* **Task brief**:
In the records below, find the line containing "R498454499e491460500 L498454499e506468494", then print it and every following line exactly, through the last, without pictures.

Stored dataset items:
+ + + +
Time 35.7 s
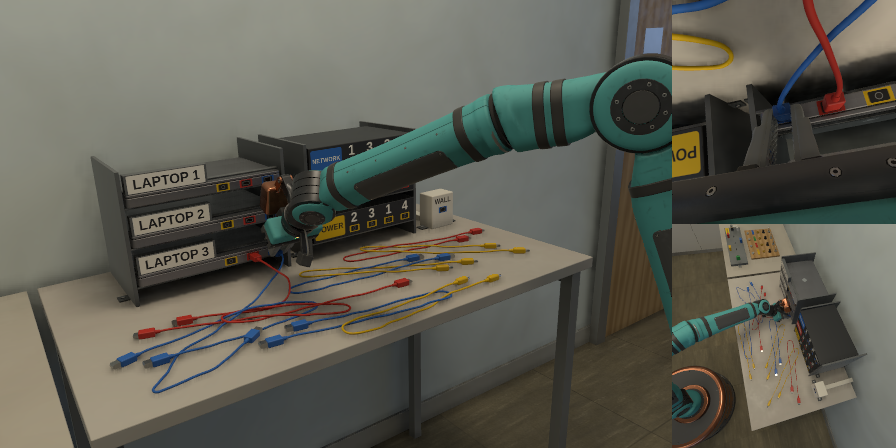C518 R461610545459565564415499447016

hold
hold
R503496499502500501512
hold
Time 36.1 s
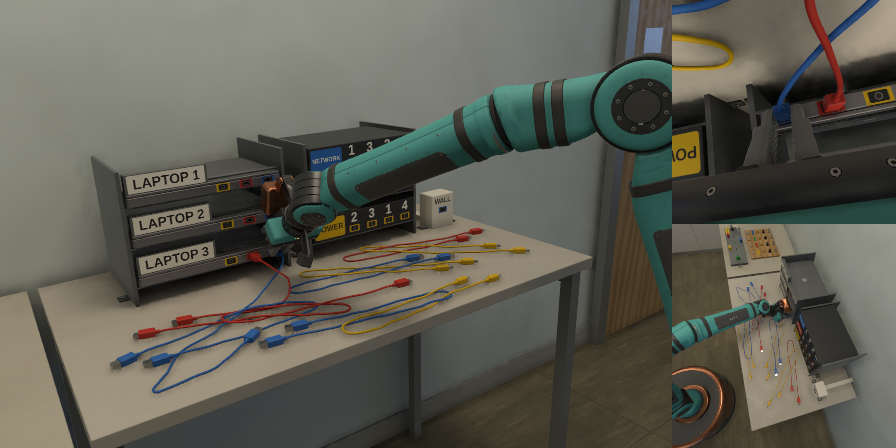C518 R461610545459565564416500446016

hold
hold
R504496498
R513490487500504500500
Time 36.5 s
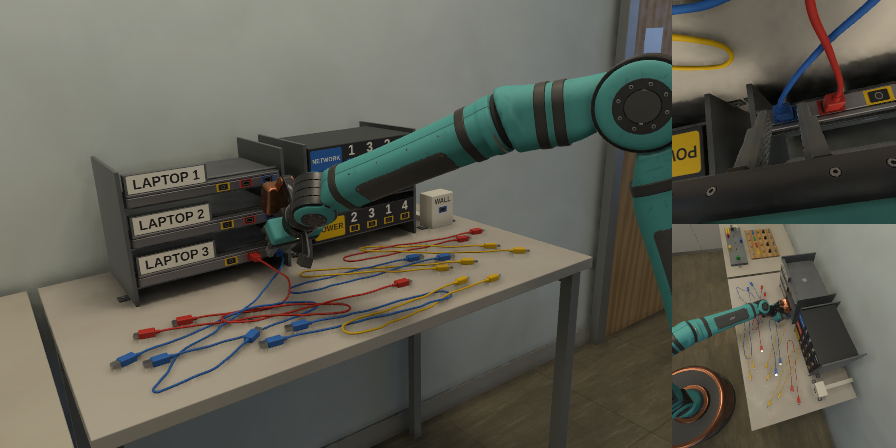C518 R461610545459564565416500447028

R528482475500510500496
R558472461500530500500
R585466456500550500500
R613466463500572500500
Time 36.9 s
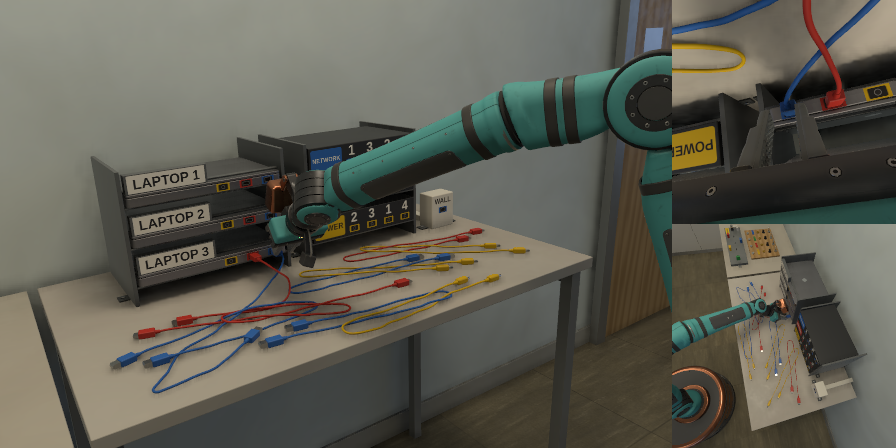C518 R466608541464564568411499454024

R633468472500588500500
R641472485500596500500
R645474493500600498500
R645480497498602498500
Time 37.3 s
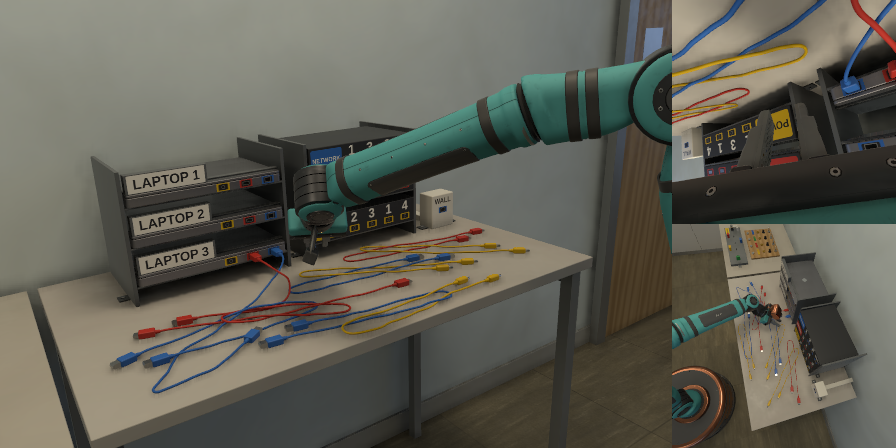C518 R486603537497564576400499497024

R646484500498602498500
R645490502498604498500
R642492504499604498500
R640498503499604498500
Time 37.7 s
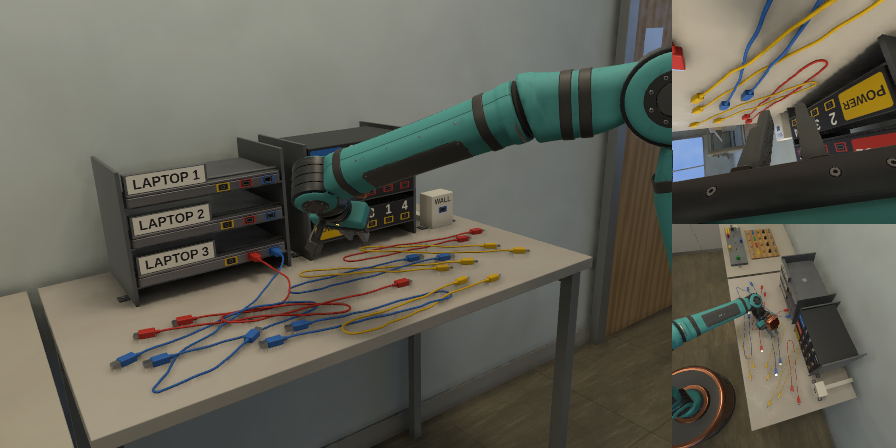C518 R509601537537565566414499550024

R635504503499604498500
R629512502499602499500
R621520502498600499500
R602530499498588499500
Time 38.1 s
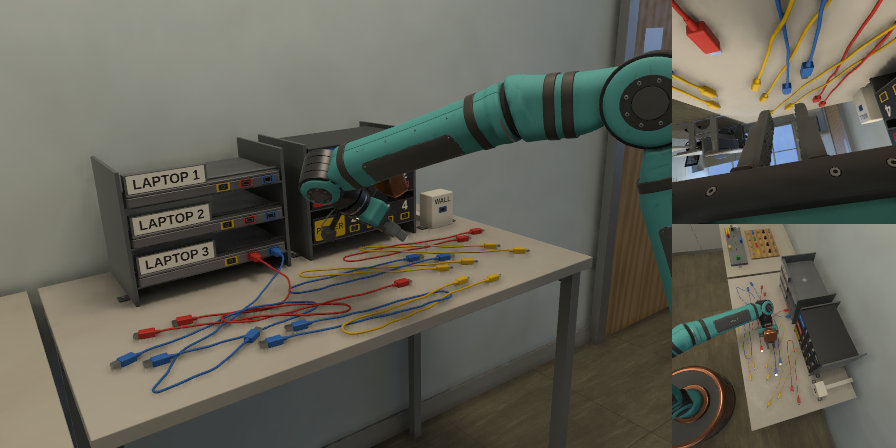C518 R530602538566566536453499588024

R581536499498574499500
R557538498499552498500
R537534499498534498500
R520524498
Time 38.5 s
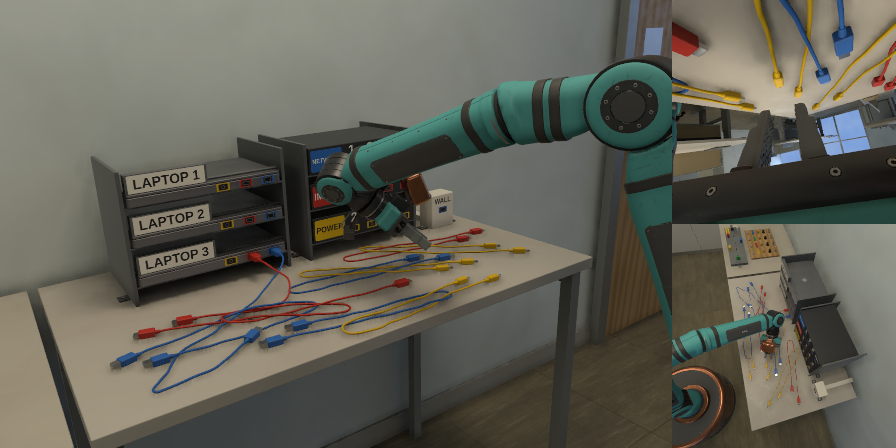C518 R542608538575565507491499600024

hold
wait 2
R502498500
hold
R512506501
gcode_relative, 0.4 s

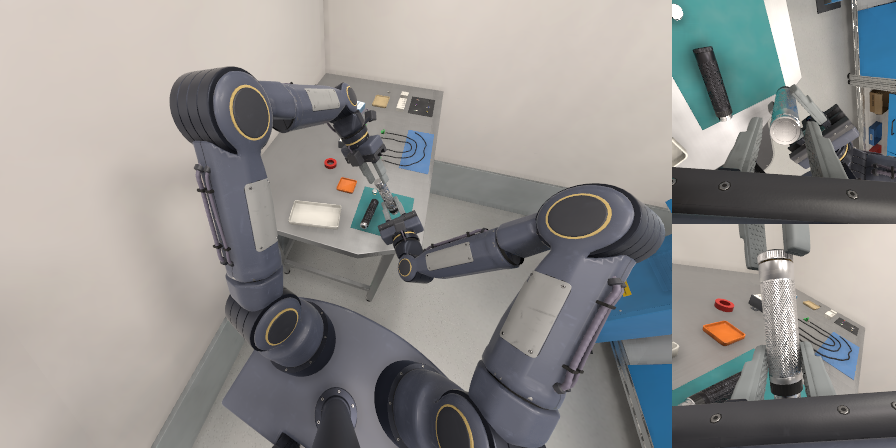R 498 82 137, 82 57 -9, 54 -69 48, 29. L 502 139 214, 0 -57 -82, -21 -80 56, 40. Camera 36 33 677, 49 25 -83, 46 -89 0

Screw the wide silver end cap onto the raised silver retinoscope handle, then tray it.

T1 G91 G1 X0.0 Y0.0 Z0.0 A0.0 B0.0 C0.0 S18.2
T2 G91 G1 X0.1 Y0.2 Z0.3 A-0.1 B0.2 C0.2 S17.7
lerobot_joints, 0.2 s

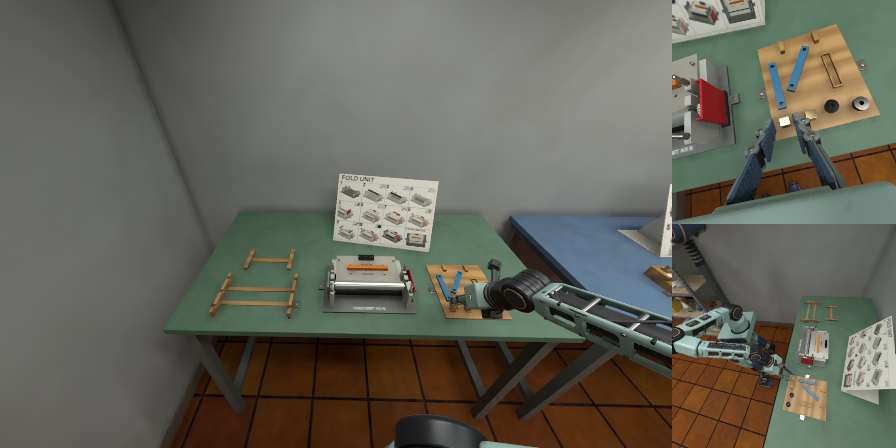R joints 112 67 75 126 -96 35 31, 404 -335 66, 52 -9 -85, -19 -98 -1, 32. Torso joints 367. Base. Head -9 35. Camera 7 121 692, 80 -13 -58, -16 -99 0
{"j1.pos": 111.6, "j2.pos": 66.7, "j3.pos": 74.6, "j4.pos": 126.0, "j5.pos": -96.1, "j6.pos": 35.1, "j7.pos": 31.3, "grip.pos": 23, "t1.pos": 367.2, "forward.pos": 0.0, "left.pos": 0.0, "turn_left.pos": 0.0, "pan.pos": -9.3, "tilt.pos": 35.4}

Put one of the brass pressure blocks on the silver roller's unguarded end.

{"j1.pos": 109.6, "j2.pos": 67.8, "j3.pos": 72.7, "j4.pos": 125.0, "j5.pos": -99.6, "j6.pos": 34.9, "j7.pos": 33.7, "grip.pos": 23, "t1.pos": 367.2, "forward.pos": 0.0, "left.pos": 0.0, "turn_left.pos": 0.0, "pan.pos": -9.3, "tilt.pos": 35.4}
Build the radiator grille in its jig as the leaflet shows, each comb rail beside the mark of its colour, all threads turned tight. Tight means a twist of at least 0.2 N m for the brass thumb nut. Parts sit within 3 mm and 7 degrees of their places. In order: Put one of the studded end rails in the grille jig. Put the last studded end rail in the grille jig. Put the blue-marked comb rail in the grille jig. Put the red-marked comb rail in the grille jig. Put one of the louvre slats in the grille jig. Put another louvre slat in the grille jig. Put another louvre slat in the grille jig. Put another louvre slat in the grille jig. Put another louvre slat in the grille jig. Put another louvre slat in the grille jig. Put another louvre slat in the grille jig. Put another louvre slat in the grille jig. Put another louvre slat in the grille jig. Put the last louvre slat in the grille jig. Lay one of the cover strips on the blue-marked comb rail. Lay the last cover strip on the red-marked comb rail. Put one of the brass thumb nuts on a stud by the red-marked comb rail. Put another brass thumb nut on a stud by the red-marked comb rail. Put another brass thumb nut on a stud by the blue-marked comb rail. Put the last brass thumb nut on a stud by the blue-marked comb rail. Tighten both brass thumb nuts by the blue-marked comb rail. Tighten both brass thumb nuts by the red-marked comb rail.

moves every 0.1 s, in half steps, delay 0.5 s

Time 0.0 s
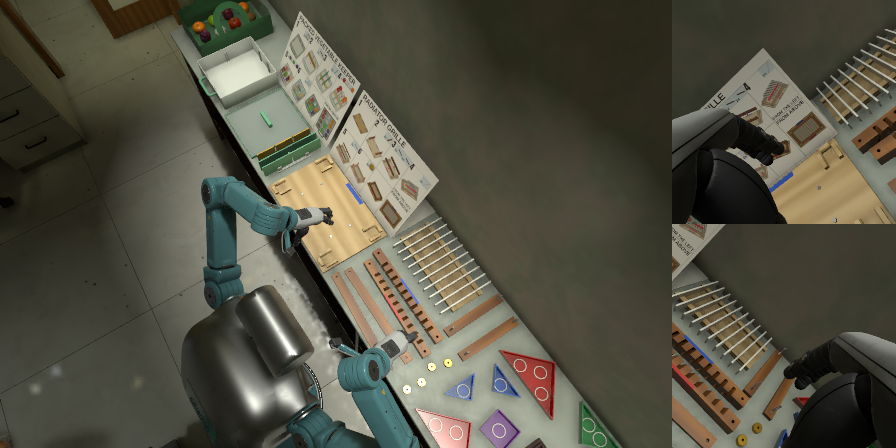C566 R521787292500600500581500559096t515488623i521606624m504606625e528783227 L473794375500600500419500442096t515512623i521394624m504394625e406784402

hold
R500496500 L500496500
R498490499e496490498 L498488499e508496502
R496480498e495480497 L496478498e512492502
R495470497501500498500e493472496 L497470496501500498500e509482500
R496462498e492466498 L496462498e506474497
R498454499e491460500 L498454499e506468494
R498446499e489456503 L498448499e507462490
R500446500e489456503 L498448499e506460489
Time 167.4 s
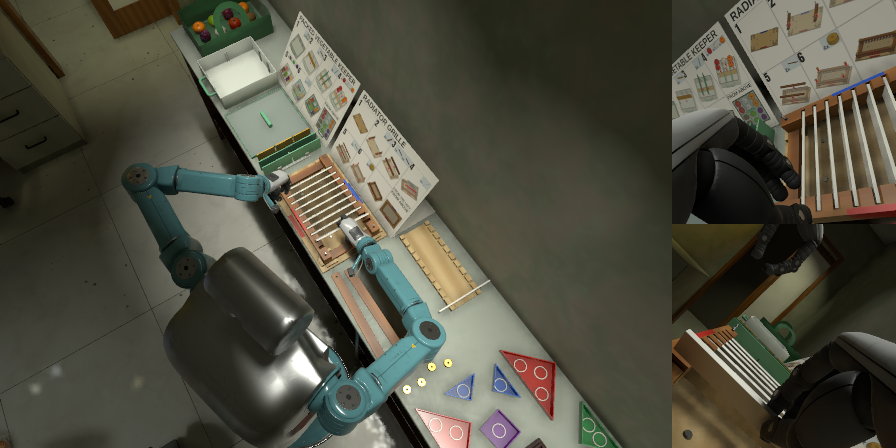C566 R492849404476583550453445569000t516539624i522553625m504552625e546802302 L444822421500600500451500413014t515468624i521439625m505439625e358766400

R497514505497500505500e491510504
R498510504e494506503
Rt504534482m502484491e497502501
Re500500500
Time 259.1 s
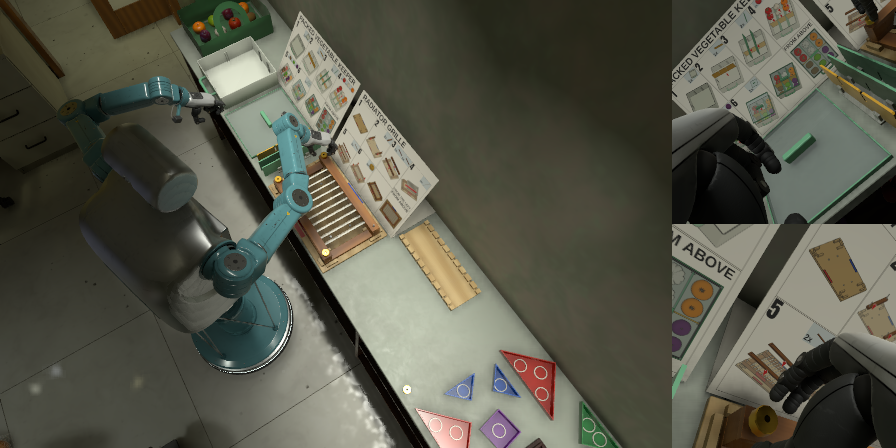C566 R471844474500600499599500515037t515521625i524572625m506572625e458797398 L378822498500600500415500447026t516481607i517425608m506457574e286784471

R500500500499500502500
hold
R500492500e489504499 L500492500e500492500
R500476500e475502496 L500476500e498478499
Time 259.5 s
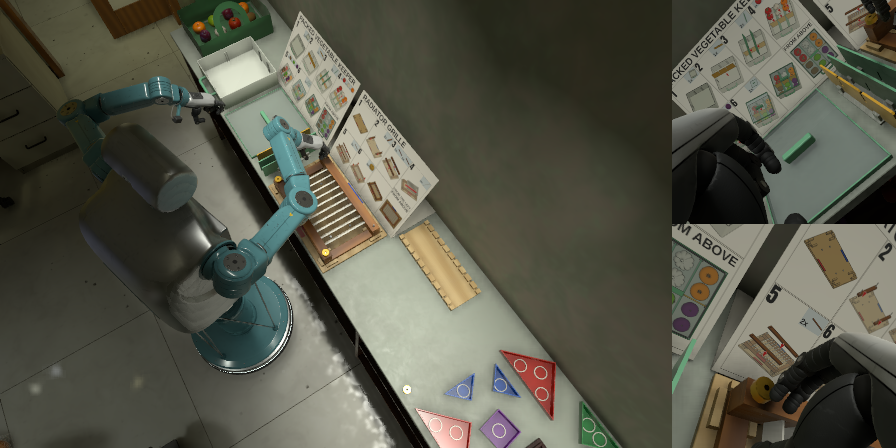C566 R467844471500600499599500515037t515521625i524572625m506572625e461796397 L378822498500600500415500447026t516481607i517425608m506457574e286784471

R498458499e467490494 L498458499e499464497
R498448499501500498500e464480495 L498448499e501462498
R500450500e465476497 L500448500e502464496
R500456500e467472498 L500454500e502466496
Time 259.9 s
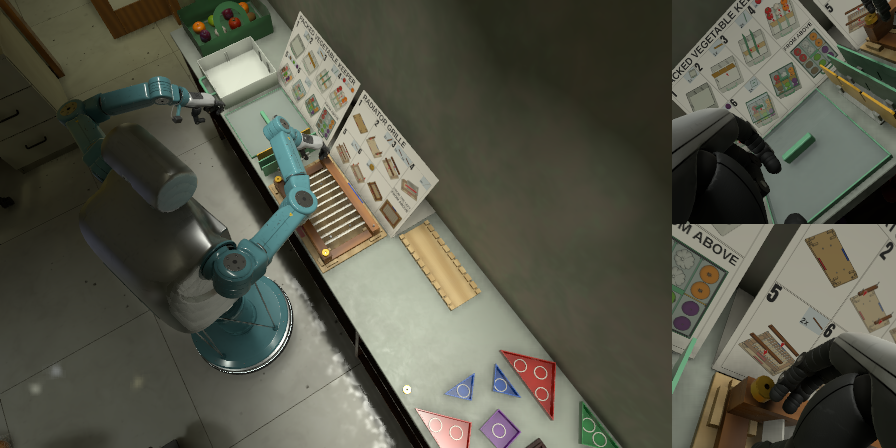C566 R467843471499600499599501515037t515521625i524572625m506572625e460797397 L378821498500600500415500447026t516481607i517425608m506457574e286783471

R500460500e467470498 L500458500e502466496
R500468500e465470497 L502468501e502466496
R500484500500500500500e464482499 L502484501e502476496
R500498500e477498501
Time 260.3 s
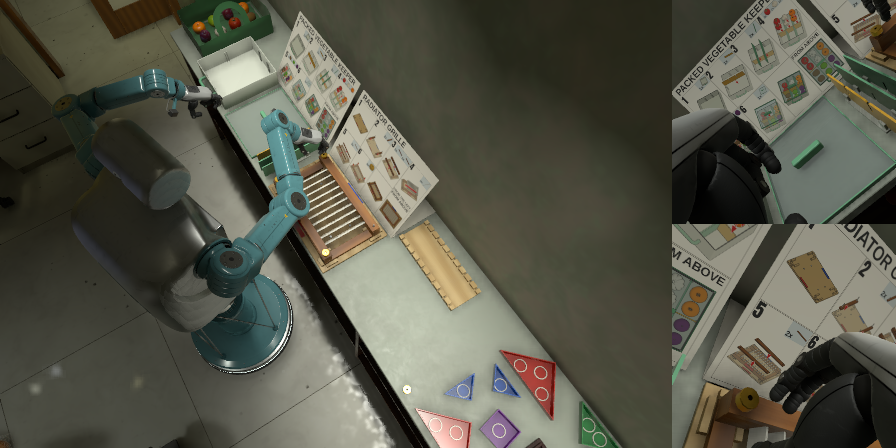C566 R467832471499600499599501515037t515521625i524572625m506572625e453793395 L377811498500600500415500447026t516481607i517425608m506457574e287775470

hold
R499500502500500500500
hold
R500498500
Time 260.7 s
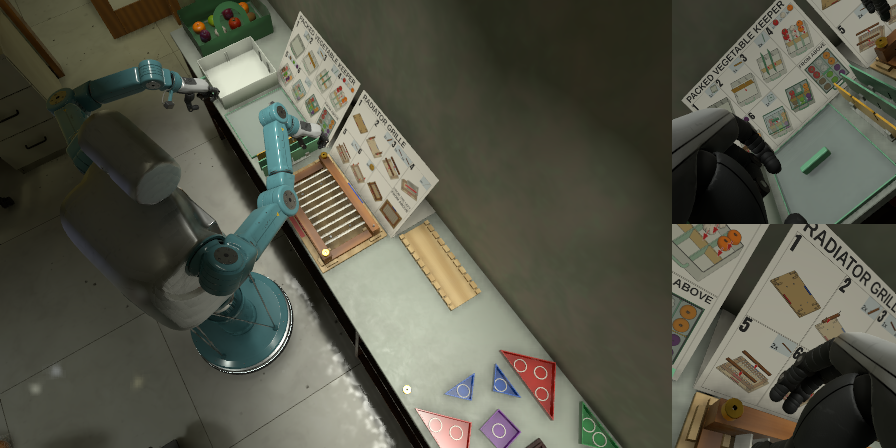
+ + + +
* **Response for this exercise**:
R498454499e491460500 L498454499e506468494
R498446499e489456503 L498448499e507462490
R500446500e489456503 L498448499e506460489
Time 167.4 s
C566 R492849404476583550453445569000t516539624i522553625m504552625e546802302 L444822421500600500451500413014t515468624i521439625m505439625e358766400

R497514505497500505500e491510504
R498510504e494506503
Rt504534482m502484491e497502501
Re500500500
Time 259.1 s
C566 R471844474500600499599500515037t515521625i524572625m506572625e458797398 L378822498500600500415500447026t516481607i517425608m506457574e286784471

R500500500499500502500
hold
R500492500e489504499 L500492500e500492500
R500476500e475502496 L500476500e498478499
Time 259.5 s
C566 R467844471500600499599500515037t515521625i524572625m506572625e461796397 L378822498500600500415500447026t516481607i517425608m506457574e286784471

R498458499e467490494 L498458499e499464497
R498448499501500498500e464480495 L498448499e501462498
R500450500e465476497 L500448500e502464496
R500456500e467472498 L500454500e502466496
Time 259.9 s
C566 R467843471499600499599501515037t515521625i524572625m506572625e460797397 L378821498500600500415500447026t516481607i517425608m506457574e286783471

R500460500e467470498 L500458500e502466496
R500468500e465470497 L502468501e502466496
R500484500500500500500e464482499 L502484501e502476496
R500498500e477498501
Time 260.3 s
C566 R467832471499600499599501515037t515521625i524572625m506572625e453793395 L377811498500600500415500447026t516481607i517425608m506457574e287775470

hold
R499500502500500500500
hold
R500498500
Time 260.7 s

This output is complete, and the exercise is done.